Even the most potent idea will be watered down to nothing if you put it in a turbulent sea.
Social Delta is in the business of helping organizations and individuals create business solutions to social problems. We believe in social entrepreneurship as one possible, powerful tool to sustainably create change. But we don’t believe in fads nor do we believe that social change happens because one person thinks that they have developed a quick fix.
Increasingly, we meet and work with young people (ages 14-40) wanting to become social entrepreneurs out of a sense of disenfranchisement in the free market economy, buffeted about by political fictions and misinformation, and feeling either beaten or inspired by their perception of the world going off the rails.
When we work with these new, or aspiring, social entrepreneurs, we want them to grasp a few basic concepts before they launch into their dream career:
- Be ready to work harder than ever. Social entrepreneurship is hard work and 99% of the time has very little glamor. Starting and maintaining any business is hard, but starting and maintaining a business with a non-negotiable social bottom line is very hard work.
- You are not the solution. Social change can be catalysed by individuals, but it is created by many people, often working in an imperfect cauldron of partnership, competition and collaboration.
- Anything you can think of has (likely) been thought of before. Our best piece of advice for new social entrepreneurs is: study what others have done and are doing to address the social concern that is the foundation of your business. It is shocking what an internet search will reveal. Years of study and learning about the issues and the root causes of the social problem are often necessary for you to truly understand why the issue is so hard to solve. Sometimes it is better–as in more effective–to join and existing team of passionate social actors than to create your own business.
- Be prepared for the long haul. An app will not solve plastic waste problems. A year of selling coffee will not save a youth at risk from addictions. A single day hack-a-thon (sic) will not solve poverty in your community. Intractable social problems are called intractable for a reason: they often have no quick or easy solution. If you are choosing a career in social enterprise, you will more than likely need to devote multiple years (perhaps a lifetime) to realize the change you envision. We live in a world motivated by expediency, but social change of any sort doesn’t happen overnight…even with a business mindset.
- Don’t be fooled by success stories. Every social enterprise is on the knife edge of survival, and success is both a relative term, and a difficult status to maintain. Rather than lauding the successes of contemporaries, learn from their daily challenges and seek to maximize your own social impact.
- Measure what you are doing. From day one, set measurable social goals and evaluate if you are doing the best you can to address the social problem that inspires your business. Measurement has to include both business indicators like sales or inventory levels, but more important is to set social goals and measure if you are getting close to them. If not, you’ll likely need to change your operational (business) decisions to ensure that your social mission is, in fact, being served best.
We recommend that every new social entrepreneur read a recent Stanford Social Innovation Review article entitled “Tackling Heropreneurship.” The author expresses concern that social enterprise is becoming so fashionable that it is—like a potent idea in a turbulent sea—being watered down by those who want fame, fortune and a better world crafted by their own hands.
Building a social enterprise requires a balance of egotism and altruism. You need to be self-confident, committed, and something of an idealist. However, at the same time, you need to be humble, patient, collaborative and willing to rely on the efforts of others.

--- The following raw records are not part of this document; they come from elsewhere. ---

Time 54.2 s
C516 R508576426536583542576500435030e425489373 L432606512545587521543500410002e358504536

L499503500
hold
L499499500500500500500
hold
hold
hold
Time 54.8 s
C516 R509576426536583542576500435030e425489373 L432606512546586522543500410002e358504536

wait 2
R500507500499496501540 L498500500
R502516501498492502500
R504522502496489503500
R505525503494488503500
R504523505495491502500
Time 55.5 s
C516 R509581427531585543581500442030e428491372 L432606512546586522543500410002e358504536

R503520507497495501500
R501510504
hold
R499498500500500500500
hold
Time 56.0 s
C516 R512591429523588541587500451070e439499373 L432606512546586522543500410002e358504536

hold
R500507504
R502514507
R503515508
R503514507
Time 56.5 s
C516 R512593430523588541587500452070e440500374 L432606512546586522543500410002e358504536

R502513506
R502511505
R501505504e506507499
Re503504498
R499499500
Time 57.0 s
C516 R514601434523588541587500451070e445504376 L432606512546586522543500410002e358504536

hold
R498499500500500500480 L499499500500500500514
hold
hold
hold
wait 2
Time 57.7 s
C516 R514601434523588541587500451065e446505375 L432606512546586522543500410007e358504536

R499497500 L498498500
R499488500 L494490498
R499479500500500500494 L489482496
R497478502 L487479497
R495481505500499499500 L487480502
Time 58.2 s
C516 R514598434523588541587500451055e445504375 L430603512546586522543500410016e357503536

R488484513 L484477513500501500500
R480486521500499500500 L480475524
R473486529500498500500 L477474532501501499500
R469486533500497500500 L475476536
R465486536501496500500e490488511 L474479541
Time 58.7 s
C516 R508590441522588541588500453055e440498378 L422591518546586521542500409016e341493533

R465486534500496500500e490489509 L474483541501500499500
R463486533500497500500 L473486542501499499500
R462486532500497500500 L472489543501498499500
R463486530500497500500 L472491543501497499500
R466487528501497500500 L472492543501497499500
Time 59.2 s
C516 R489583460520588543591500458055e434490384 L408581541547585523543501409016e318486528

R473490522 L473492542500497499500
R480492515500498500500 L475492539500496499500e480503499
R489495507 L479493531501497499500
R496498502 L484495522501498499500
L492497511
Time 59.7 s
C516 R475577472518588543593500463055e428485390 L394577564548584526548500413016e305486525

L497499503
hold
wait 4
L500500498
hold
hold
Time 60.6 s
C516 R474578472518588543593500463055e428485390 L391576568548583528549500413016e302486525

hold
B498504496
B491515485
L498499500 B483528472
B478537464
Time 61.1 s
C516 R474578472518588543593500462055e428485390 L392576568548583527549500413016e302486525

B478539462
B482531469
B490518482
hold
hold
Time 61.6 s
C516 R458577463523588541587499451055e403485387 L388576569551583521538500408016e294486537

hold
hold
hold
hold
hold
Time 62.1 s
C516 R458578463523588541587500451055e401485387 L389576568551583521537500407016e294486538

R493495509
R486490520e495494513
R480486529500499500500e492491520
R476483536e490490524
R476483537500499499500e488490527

Social entrepreneurship should be considered less of a career and more of a calling, and in our experience, academic institutions, media, government and intermediary organizations are increasingly spouting that entrepreneurship is THE new tool for solving social problems. As a result, many of our most idealistic young colleagues are not fully understanding the social fabric that needs to be changed before they embark on their personal entrepreneurial journey to change it.